British officials, meanwhile, indicated that the UK would start training Ukrainian pilots within weeks.
It is hard to imagine that the UK is heading off-script. More likely, the Biden administration is using Britain to make the running and soften up Western publics as Nato becomes ever more deeply immersed in the military activities of Russia’s neighbour.
Ukraine is being gradually turned into the very Nato forward base that first set Moscow on course to invade. At the same time, Britain appears to be exploiting the Ukraine war as a showcase for its weaponry. After the US, it has been the largest supplier of military equipment to Ukraine.
This week it was reported that UK arms exports hit a record £8.5bn, more than double last year’s total. The last time Britain was so successful at selling weapons was in 2015, at the height of the Syrian war.
In March, ‘Declassified’ broke the story that some of the thousands of tank shells Britain is supplying to Kyiv are made of depleted uranium (DU), a radioactive heavy metal produced as waste from nuclear power plants. DU shells fragment and burn when they hit a target. One analyst, Doug Weir, from the Conflict and Environment Observatory, told Declassified that the ammunition produces “chemically toxic and radioactive DU particulate [microscopic particles] that poses an inhalational risk to people”.
Nonetheless, British ministers insist the threat to human health is low – and worth the risk given the military gains in helping Ukraine to destroy Russian tanks. A growing body of evidence following the use of such shells by the US in the former Yugoslavia in the 1990s and by Britain and the US in Iraq a decade later undermines these reassurances.
Italian courts have upheld compensation claims against the country’s military in more than 300 cases where Italians who served in the police or as soldiers in Bosnia and Kosovo have died of cancer after being exposed to DU.
Many thousands more Italian former service-people are reported to have developed cancers.
The West has taken little interest in researching the effects of DU weapons in Iraq, even though local civilian populations have been the most exposed to its contamination. DU shells were used extensively during both the 1991 Gulf war and more than a decade later during the US and British-led occupation of Iraq.
Iraqi government statistics suggest the rates of cancers leapt 40-fold between the period immediately before the Gulf war and 2005.

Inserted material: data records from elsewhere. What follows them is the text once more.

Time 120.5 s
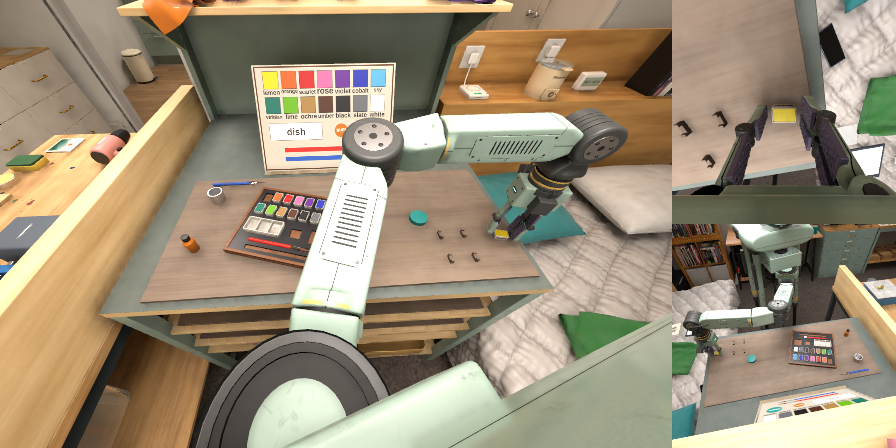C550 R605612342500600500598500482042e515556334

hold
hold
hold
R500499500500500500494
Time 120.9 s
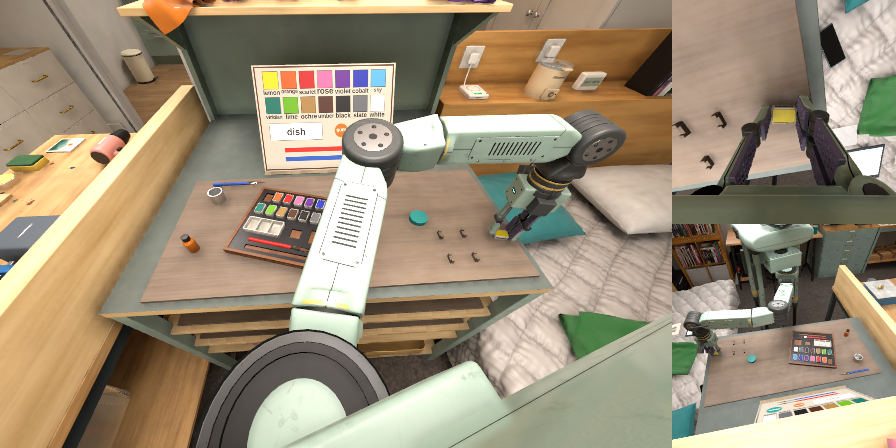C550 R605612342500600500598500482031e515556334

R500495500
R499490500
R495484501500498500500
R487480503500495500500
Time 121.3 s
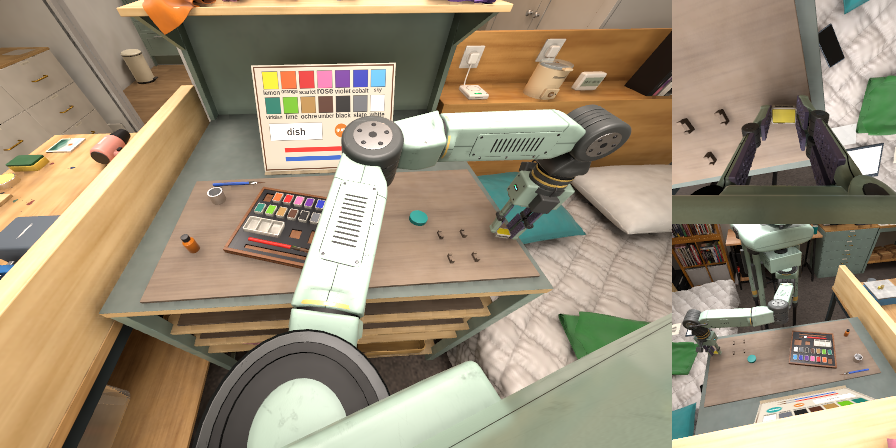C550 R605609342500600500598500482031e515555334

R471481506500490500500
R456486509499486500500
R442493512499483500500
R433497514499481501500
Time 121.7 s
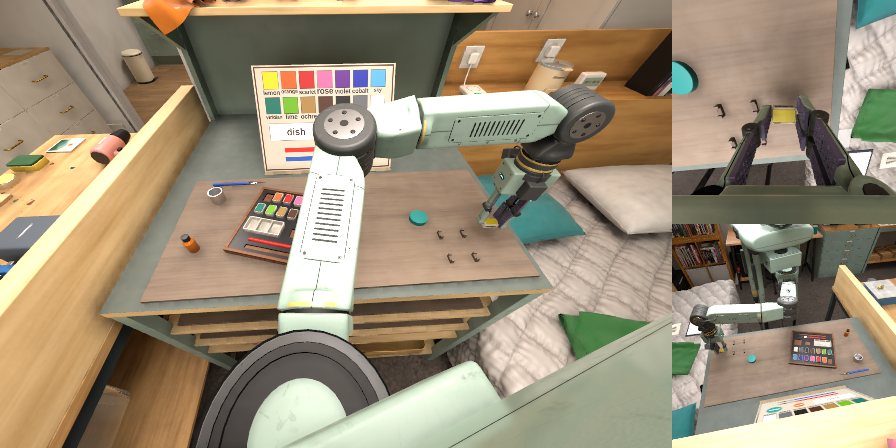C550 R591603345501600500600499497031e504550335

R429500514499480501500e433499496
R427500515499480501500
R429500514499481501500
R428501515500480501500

By lobbying for more overtly offensive weapons and introducing DU shells into the war, Britain has raised the stakes – it is driving the war’s logic towards ever greater escalation, including nuclear escalation.
Russia itself possesses DU weapons but is reported to have avoided using them. Moscow has long warned that it regards use of DU in Ukraine in nuclear terms: as the equivalent of a “dirty bomb”.

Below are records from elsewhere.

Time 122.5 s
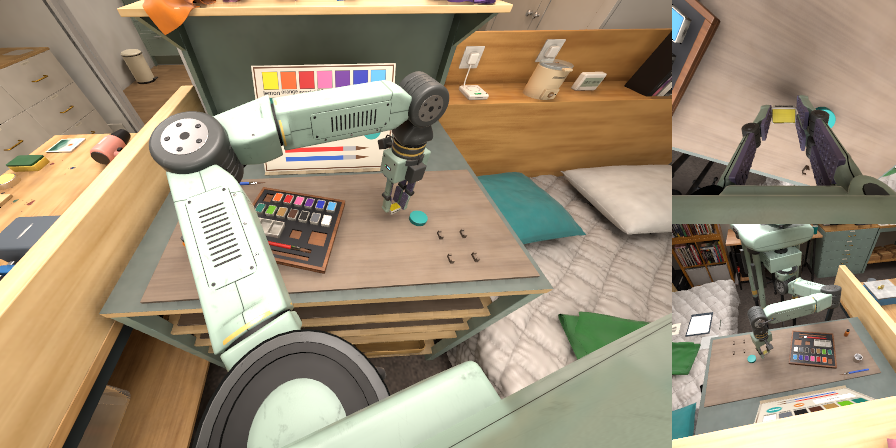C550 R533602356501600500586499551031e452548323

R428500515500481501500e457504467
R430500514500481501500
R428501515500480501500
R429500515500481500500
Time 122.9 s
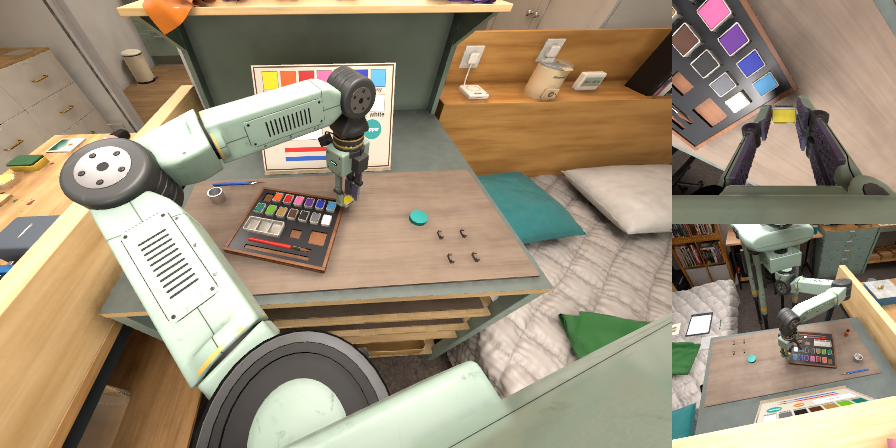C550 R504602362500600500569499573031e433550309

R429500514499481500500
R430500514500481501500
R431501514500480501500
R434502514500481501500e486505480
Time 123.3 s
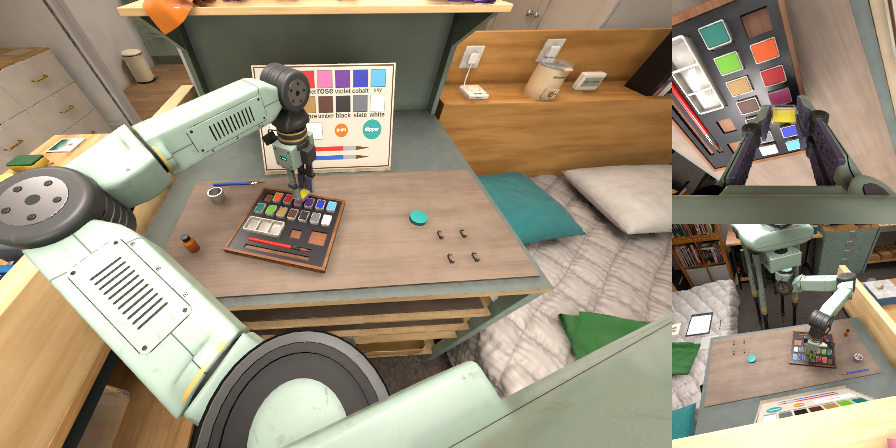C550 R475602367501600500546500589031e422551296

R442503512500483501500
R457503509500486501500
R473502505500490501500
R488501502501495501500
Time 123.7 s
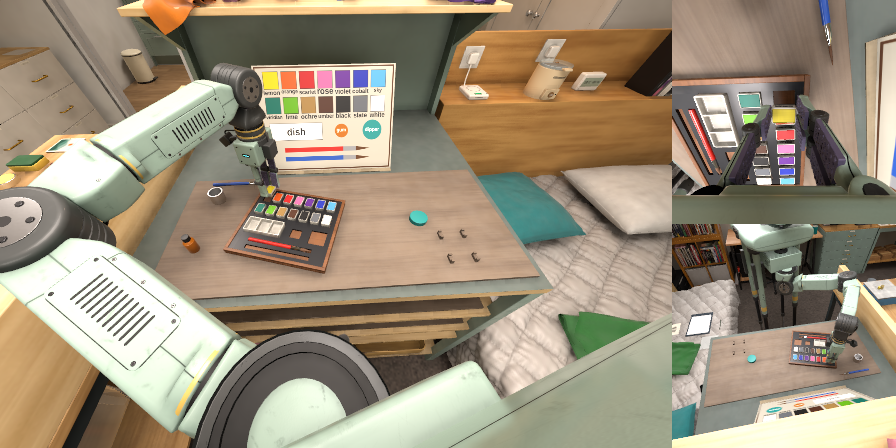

Britain is also creating a situation where a catastrophic move, or miscalculation, by either Russia or Ukraine is becoming ever more likely, as events last week highlighted only too clearly.
Russia struck a military ammunition depot in western Ukraine, creating a giant fireball. Rumours suggested the site may have included British DU shells.
With Ukraine soon to be in possession of a full array of offensive weapons, largely courtesy of the UK – not only long-range drones, cruise missiles and tanks but fighter jets – it is not hard to imagine terrifying scenarios that could quickly bring Europe to the brink of nuclear conflict, stresses Jonathan Cook.